According to the National Bureau of Statistic of China, the death toll from work accidents amounted to 66,182 people in 2015. That’s over 10 times the number in the US and the UK combined.
In fact I would bet the number is much higher. I heard of many ‘accidents’ or suicides that happened in a factory setting and were not reported to the authorities. The boss often gives money to the family as a “compensation”.
But why are there so many accidents?
I like James Palmer’s take on this in his very good article, Cha Bu Duo! Close Enough…
Take the last year alone. You don’t have a proper cold-storage chain to send vaccines? Well, stick some ice in the parcels and put them in the post. Chabuduo, and children cough to death. Why take the sludge to a disposal site? Just pile it up here, where everyone else has been putting it. Chabuduo,and 91 people are crushed by a landslide in Guangdong. Separate out the dangerous materials? What does it matter, just stick that nitrate over there.

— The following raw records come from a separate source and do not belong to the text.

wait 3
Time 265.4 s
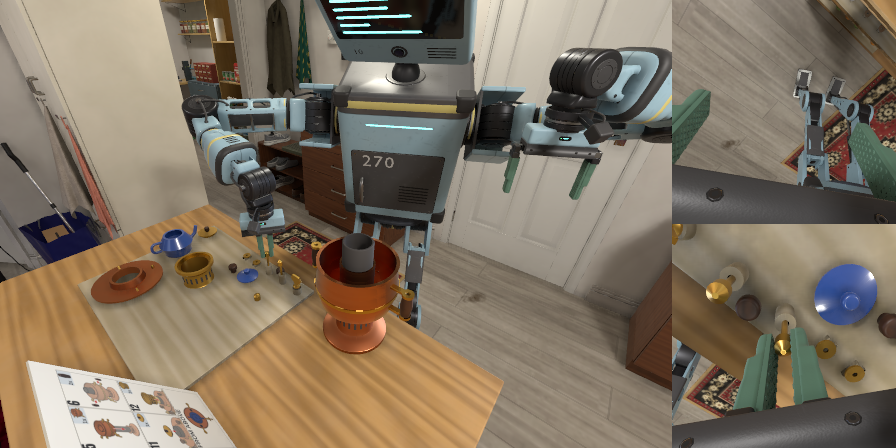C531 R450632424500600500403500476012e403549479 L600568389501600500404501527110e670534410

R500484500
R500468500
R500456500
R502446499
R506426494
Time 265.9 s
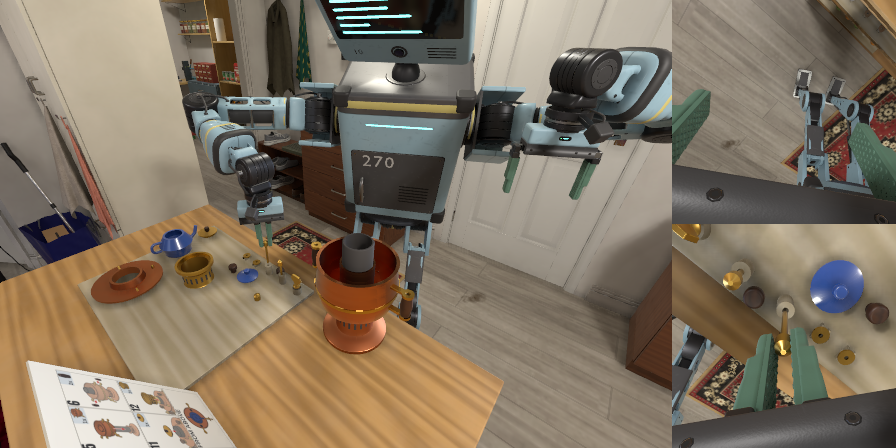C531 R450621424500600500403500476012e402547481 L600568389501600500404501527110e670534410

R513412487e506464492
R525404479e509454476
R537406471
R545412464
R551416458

Chabuduo, and a fireball goes up in Tianjin, north China’s chief port, incinerating 173 people.
‘There’s a Tianjin-level explosion every month,’ a staff member at a national-level work-safety programme told me, asking for anonymity. ‘But mostly they happen in places that nobody cares about.’ Careless disasters are buried all the time; when a chemical plant exploded in Tangshan in March 2014, a friend there told me of the management’s relief after the Malaysia Airlines flight 370 went missing the next day, swallowing up all other news and making sure nobody but them noticed, save for 13 widows.
But the small deaths pile up: on construction sites where men wield blowtorches without safety goggles, or dangle from tied-together lengths of old rope; from food poisoning from meat carried in unrefrigerated vans; from fires in badly wired apartments. The toll grows every day, especially among the poor, unnoticed and unrecorded by the institutions supposedly guarding them.
Many Chinese cities are half building site; I’ve gone on walks through back alleys that resembled Super Mario levels, full of grinding wheels shooting out flurries of super-heated sparks, bricks dropped from scaffolding above without warning and cords strung across the pavement. ‘Why don’t you put tape around that?’ I asked at one spot, pointing to a guttering pit next to the road, deep enough to break a neck. The migrant workers shrugged. ‘Nobody told us to.’
Does China not care about this?
Yes the government takes it seriously. It is not their priority number 1 but they have taken steps.
The Law of the People’s Republic of China on Work Safety and the Law of the People’s Republic of China on the Prevention and Control of Occupational Diseases were announced in 2002.
China’s government has paid more attention on high-risk industries, especially mining, chemical production, and firework production. the problem is local governments — do they really enforce the law strictly? Not always.
Is the occupation health and safety (OHS) really improving in China?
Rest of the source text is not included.